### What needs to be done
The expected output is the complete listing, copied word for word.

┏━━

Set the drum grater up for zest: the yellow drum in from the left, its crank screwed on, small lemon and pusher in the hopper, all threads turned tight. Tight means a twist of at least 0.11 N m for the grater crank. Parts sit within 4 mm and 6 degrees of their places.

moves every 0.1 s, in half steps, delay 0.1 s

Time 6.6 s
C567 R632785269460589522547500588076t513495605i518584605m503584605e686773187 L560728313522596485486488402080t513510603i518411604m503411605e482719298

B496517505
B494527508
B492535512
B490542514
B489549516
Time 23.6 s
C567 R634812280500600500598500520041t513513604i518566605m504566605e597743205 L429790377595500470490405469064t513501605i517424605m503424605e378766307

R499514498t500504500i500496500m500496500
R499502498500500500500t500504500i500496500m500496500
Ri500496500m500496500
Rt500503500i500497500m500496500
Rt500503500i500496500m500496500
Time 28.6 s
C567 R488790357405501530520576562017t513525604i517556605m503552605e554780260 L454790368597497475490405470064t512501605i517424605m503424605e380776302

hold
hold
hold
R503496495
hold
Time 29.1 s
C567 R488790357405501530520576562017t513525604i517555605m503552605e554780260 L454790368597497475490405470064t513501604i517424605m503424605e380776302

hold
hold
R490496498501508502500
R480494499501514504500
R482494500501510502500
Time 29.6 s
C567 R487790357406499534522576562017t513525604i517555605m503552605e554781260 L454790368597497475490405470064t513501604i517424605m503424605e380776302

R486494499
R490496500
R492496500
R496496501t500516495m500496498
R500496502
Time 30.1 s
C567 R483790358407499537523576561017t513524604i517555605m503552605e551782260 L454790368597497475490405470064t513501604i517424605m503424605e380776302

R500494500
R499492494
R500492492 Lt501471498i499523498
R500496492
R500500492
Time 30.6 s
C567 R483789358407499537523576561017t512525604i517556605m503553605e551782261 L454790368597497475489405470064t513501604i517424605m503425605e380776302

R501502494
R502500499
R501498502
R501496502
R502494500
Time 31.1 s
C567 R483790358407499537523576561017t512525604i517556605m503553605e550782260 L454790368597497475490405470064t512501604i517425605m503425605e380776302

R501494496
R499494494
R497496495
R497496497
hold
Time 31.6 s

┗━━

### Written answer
Set the drum grater up for zest: the yellow drum in from the left, its crank screwed on, small lemon and pusher in the hopper, all threads turned tight. Tight means a twist of at least 0.11 N m for the grater crank. Parts sit within 4 mm and 6 degrees of their places.

moves every 0.1 s, in half steps, delay 0.1 s

Time 6.6 s
C567 R632785269460589522547500588076t513495605i518584605m503584605e686773187 L560728313522596485486488402080t513510603i518411604m503411605e482719298

B496517505
B494527508
B492535512
B490542514
B489549516
Time 23.6 s
C567 R634812280500600500598500520041t513513604i518566605m504566605e597743205 L429790377595500470490405469064t513501605i517424605m503424605e378766307

R499514498t500504500i500496500m500496500
R499502498500500500500t500504500i500496500m500496500
Ri500496500m500496500
Rt500503500i500497500m500496500
Rt500503500i500496500m500496500
Time 28.6 s
C567 R488790357405501530520576562017t513525604i517556605m503552605e554780260 L454790368597497475490405470064t512501605i517424605m503424605e380776302

hold
hold
hold
R503496495
hold
Time 29.1 s
C567 R488790357405501530520576562017t513525604i517555605m503552605e554780260 L454790368597497475490405470064t513501604i517424605m503424605e380776302

hold
hold
R490496498501508502500
R480494499501514504500
R482494500501510502500
Time 29.6 s
C567 R487790357406499534522576562017t513525604i517555605m503552605e554781260 L454790368597497475490405470064t513501604i517424605m503424605e380776302

R486494499
R490496500
R492496500
R496496501t500516495m500496498
R500496502
Time 30.1 s
C567 R483790358407499537523576561017t513524604i517555605m503552605e551782260 L454790368597497475490405470064t513501604i517424605m503424605e380776302

R500494500
R499492494
R500492492 Lt501471498i499523498
R500496492
R500500492
Time 30.6 s
C567 R483789358407499537523576561017t512525604i517556605m503553605e551782261 L454790368597497475489405470064t513501604i517424605m503425605e380776302

R501502494
R502500499
R501498502
R501496502
R502494500
Time 31.1 s
C567 R483790358407499537523576561017t512525604i517556605m503553605e550782260 L454790368597497475490405470064t512501604i517425605m503425605e380776302

R501494496
R499494494
R497496495
R497496497
hold
Time 31.6 s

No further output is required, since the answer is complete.